For forty-nine days Platt languished inside his plastic environment, which was, in turn, inside an otherwise empty hospital. The large medical staff that tended to him, led by Dr. Ronald Emond, was placed under quarantine. And throughout the first week of Platt's life-struggle, he was entirely cut off from family and friends.
Meanwhile, Eileen and the kids were under house quarantine, forced to constantly check their own temperatures, and terrified that Geoffrey would die.

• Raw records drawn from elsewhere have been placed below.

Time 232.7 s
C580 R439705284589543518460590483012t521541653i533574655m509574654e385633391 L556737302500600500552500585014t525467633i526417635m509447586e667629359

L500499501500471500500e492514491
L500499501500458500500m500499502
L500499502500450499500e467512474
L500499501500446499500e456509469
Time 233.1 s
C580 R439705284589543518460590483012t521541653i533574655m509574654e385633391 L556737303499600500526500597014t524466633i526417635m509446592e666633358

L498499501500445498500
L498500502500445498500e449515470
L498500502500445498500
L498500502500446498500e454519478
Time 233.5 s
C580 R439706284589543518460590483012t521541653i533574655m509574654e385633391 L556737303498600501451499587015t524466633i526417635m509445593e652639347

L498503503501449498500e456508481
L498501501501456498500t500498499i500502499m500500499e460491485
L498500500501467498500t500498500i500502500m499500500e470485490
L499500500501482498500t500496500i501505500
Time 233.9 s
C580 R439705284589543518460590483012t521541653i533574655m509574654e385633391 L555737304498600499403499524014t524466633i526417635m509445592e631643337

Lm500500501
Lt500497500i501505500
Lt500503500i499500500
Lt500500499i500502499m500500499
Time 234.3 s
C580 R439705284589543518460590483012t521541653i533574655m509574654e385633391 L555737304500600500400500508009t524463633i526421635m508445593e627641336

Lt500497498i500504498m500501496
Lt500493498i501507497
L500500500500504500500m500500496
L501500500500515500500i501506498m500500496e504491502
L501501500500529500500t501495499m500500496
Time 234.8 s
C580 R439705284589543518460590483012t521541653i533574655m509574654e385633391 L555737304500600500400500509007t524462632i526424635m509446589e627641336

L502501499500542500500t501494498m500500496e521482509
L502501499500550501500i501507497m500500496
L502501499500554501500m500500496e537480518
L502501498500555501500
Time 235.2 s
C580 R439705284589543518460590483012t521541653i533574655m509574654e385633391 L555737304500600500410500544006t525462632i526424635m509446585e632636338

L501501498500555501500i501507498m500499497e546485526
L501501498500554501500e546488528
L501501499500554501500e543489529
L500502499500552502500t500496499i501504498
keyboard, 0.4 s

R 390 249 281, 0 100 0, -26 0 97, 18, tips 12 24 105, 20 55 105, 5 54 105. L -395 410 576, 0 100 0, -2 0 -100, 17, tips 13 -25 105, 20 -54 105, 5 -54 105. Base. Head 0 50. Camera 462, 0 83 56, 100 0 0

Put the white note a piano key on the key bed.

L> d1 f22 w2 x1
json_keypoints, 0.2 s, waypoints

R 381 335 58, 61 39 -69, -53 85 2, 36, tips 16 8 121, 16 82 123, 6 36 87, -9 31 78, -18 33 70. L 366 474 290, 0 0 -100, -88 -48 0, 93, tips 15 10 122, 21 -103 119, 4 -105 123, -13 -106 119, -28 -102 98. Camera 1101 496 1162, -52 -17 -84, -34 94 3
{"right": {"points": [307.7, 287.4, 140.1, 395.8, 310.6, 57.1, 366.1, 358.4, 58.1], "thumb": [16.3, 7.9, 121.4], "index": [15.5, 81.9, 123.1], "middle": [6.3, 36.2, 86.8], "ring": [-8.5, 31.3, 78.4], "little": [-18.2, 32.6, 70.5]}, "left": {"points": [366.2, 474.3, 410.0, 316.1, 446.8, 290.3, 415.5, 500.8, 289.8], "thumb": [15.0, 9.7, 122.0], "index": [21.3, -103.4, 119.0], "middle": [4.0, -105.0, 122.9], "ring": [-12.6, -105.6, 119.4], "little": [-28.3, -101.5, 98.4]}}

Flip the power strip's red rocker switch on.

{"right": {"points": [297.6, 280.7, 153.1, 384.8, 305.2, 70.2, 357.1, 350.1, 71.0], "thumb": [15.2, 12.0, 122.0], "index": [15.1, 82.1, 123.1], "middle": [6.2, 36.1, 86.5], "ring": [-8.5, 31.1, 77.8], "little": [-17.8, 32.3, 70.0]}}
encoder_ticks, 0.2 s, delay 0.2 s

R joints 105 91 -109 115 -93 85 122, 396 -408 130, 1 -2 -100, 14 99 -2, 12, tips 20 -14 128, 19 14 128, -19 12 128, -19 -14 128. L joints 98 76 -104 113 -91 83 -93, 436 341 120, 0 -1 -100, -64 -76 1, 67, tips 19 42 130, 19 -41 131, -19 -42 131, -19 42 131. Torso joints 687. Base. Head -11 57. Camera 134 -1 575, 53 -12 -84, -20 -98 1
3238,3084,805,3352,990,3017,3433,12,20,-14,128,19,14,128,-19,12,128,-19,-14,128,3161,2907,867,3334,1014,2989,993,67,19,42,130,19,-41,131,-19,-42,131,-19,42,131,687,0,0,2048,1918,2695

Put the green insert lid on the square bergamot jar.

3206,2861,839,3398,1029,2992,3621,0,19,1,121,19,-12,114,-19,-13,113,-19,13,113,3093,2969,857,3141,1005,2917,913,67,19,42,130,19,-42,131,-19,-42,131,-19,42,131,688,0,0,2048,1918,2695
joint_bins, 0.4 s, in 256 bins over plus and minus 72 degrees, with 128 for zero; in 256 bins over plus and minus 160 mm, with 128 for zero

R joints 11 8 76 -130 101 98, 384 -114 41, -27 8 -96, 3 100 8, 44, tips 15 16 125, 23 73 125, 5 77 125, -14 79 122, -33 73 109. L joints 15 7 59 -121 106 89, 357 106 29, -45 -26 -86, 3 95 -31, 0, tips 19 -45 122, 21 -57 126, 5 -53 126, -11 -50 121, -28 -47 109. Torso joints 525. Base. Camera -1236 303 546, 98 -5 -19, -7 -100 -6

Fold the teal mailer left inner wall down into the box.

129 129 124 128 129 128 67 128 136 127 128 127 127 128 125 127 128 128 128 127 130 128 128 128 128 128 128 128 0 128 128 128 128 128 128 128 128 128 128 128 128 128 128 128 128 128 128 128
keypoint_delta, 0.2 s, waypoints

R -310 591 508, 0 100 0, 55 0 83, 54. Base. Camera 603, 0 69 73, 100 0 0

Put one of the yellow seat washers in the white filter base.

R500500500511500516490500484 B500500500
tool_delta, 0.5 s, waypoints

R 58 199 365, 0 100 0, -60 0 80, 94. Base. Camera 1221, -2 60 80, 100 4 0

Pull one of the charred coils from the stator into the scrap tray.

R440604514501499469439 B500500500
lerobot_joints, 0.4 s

The British government's reaction to Platt's illness was rapid and severe. Porton Down was immediately shut down, all its employees sent home and placed under surveillance. Several friends of the Platt family were also put under home quarantine. Over a month's time some £200,000 was spent by the U.K. government to compensate employees for lost work time, relocate Coppetts Wood hospital patients, and monitor over 300 people for possible Ebola infection.
Meanwhile, Platt suffered most of the symptoms seen among Ebola victims in Zaire and Sudan. His care, however, bore no resemblance to that available to the people of Yambuku.
As Platt's fever climbed to over 104°F, his hair fell out and he passed blood in his stools and vomitus. Dr. Emond's team attacked the virus with every weapon available. Recently isolated human interferon—a crucial chemical of the immune system—was injected into Platt twice a day in large doses (3 million units). The ailing scientist was placed on intravenous feedings, carefully selected to balance his diarrhea-disrupted electrolytes. When
Candida
fungal infections appeared in his throat, Platt got amphotericin
B lozenges. Every fluctuation in his vital signs and blood and urine chemistry were monitored closely.
And forty-seven hours after his fever began, Platt was infused with Sophie's plasma, flown in from Kinshasa.
Following the Ebola plasma treatment Platt's condition worsened; his fever spiked again, he was extremely nauseated, his bowel was incontinent, his joints all ached, and he was very weak. Most alarming to Emond was Platt's mental state. The bright scientist was losing his memory, couldn't concentrate long enough to finish reading a sentence and seemed disoriented.